During the political weakness the Roman government depended on the abilities of the emperor, buy many later emperors were corrupt and ineffective leaders. Without effective leaders that will efficiently weaken the government and its political powers. If Rome's sheer size made it difficult to govern, ineffective and inconsistent leadership only served to magnify the problem. Civil war trust the empire into chaos, and more than 20 men took the throne in the span of only 75 years. The Praetorian Guard-the emperor's personal bodyguards-assassinated and installed new sovereigns at will, and once even auctioned the spot off to the highest bidder. The political rot also extended to the Roman Senate, which failed to temper the excesses of the emperors due to its own widespread corruption and incompetence. As the situation worsened, civic pride waned and many Roman citizens lost trust in their leadership.

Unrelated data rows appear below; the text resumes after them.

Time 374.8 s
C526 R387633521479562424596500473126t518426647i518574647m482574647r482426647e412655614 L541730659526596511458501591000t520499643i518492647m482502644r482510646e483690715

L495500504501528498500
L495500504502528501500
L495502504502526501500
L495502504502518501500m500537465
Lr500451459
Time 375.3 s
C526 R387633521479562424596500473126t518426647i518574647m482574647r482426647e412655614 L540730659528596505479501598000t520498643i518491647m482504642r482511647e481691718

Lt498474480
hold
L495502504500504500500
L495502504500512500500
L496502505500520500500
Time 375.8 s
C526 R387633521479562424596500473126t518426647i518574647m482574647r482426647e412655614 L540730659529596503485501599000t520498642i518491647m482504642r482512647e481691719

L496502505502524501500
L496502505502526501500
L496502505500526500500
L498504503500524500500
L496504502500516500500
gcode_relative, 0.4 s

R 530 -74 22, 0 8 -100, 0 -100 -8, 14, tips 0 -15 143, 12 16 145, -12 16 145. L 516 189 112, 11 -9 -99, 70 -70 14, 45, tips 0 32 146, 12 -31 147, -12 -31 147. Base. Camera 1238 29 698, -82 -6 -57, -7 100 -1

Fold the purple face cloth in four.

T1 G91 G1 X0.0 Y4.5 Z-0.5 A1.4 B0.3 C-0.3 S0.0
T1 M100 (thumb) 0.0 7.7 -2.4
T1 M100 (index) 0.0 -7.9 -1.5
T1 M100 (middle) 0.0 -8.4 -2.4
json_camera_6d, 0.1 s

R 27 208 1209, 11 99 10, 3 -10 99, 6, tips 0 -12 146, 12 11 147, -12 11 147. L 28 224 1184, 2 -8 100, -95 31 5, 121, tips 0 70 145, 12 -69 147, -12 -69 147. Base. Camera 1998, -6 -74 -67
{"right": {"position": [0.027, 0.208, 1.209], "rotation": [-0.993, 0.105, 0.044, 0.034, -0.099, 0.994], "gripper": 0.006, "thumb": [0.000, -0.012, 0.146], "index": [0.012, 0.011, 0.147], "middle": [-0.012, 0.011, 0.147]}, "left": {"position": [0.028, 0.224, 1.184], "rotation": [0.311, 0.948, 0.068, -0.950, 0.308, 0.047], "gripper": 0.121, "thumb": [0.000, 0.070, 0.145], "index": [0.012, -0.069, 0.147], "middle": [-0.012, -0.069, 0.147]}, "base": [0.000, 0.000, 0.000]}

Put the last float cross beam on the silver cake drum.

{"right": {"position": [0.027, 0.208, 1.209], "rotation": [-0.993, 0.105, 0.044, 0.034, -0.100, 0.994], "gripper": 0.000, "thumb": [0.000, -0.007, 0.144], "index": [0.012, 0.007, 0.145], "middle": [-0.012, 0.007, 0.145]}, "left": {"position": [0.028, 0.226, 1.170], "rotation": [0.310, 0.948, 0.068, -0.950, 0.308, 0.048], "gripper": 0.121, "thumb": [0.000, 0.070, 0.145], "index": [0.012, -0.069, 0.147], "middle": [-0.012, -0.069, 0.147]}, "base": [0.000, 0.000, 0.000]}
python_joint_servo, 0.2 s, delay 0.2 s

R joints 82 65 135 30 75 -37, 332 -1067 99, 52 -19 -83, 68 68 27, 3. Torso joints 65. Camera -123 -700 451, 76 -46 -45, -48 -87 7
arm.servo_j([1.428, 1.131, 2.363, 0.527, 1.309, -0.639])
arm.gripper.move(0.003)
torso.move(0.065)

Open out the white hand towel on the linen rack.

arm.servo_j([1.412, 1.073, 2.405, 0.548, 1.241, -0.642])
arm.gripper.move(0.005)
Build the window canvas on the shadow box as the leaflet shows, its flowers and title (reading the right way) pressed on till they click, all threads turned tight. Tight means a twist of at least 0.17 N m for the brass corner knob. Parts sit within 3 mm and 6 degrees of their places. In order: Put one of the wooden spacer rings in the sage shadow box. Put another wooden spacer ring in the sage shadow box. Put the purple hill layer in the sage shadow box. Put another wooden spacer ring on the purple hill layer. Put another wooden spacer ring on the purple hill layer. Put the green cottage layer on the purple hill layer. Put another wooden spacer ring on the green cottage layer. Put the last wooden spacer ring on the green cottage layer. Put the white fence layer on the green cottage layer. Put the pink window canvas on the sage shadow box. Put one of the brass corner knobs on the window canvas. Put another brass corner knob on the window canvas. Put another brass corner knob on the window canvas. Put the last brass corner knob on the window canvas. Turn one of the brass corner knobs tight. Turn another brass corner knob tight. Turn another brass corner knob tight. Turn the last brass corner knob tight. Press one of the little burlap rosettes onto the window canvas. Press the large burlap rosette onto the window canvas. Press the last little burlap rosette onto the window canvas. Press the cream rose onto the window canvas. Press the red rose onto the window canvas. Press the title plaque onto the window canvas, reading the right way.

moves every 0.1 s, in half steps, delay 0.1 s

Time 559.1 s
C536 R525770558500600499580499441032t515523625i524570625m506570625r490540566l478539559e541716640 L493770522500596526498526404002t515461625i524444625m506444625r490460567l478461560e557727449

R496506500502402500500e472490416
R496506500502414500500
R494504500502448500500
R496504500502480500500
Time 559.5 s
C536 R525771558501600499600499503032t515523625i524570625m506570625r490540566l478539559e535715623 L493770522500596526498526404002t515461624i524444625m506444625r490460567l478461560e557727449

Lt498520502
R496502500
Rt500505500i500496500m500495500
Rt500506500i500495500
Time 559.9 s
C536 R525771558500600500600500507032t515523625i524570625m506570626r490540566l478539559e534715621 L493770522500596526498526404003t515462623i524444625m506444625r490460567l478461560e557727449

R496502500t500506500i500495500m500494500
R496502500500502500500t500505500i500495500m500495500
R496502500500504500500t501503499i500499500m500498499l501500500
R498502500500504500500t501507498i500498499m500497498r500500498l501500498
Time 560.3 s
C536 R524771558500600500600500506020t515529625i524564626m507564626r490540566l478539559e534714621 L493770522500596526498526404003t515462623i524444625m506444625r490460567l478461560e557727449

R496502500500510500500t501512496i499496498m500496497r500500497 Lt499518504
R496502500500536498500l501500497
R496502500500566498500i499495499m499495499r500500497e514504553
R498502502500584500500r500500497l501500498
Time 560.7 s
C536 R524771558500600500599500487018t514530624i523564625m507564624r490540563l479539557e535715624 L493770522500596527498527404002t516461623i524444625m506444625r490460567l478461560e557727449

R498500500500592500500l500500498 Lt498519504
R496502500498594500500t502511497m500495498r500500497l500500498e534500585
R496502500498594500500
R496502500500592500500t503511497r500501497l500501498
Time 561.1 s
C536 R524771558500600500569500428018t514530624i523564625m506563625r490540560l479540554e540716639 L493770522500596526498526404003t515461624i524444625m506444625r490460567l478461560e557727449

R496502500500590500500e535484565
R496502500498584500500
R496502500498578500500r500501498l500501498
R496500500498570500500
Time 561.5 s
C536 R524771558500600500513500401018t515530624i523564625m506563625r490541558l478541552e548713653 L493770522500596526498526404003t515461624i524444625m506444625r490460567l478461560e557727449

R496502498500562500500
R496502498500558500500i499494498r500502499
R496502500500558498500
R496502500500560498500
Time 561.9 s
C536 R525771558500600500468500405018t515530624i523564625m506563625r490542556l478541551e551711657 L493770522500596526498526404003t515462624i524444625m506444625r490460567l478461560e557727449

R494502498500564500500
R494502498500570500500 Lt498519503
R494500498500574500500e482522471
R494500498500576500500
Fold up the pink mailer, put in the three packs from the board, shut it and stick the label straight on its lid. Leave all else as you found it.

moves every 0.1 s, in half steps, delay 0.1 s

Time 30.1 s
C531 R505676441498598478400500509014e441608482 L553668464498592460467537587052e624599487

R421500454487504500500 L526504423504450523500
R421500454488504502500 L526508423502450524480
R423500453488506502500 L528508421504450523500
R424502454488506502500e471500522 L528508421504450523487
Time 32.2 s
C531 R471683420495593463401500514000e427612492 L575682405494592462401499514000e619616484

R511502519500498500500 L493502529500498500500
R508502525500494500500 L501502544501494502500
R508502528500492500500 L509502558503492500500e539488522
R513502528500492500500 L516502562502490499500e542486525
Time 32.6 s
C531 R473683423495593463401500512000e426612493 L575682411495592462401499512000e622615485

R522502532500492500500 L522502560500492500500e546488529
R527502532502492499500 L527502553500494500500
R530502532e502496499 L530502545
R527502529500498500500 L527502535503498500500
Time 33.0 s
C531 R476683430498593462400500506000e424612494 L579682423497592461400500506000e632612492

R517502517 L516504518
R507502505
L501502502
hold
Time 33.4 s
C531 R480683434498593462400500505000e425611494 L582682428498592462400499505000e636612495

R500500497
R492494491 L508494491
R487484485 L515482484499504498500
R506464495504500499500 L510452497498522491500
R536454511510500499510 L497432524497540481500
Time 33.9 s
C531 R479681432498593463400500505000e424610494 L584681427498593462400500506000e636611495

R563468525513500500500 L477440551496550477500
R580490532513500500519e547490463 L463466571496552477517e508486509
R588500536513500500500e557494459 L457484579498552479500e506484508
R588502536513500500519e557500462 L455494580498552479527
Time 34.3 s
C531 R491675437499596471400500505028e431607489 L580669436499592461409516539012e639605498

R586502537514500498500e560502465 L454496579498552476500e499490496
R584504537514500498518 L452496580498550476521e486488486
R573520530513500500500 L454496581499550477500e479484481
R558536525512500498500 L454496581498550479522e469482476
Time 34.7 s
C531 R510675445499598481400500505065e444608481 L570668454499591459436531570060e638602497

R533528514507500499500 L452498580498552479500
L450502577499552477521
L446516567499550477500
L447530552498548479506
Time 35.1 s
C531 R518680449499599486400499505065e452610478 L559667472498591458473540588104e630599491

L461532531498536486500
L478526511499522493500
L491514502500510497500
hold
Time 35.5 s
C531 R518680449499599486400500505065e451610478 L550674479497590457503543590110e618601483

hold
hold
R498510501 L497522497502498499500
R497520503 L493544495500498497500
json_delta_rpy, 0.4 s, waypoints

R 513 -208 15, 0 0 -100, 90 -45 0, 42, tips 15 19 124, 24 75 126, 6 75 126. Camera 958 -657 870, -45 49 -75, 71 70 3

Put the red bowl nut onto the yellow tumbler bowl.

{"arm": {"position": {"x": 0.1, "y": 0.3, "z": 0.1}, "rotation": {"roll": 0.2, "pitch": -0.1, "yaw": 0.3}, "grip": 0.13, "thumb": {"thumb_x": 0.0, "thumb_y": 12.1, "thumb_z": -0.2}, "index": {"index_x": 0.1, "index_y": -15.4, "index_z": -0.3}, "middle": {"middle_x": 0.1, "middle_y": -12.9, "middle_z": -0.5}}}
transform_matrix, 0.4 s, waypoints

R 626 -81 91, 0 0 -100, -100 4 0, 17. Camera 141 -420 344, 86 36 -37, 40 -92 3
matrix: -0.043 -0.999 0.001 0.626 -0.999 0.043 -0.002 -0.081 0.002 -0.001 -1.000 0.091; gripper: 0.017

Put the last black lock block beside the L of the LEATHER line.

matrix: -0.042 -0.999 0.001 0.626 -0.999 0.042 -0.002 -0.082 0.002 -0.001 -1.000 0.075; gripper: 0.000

One of the main causes for the fall of the Roman Empire was the failing Economy and high inflation. The government was constantly threatened by bankruptcy due to the empire, the failing Economics, heavy taxation and high inflation was another cause for the fall of the Roman Empire. The majority of the inhabitants of the Roman Empire failed to share in the incredible prosperity of Rome. The amount of gold sent to the orient to pay for luxury goods led to a shortage of gold to make Roman coins. Roman currency was devalued to such an extent that a system of bartering returned to one of the greatest civilisations the world had ever known.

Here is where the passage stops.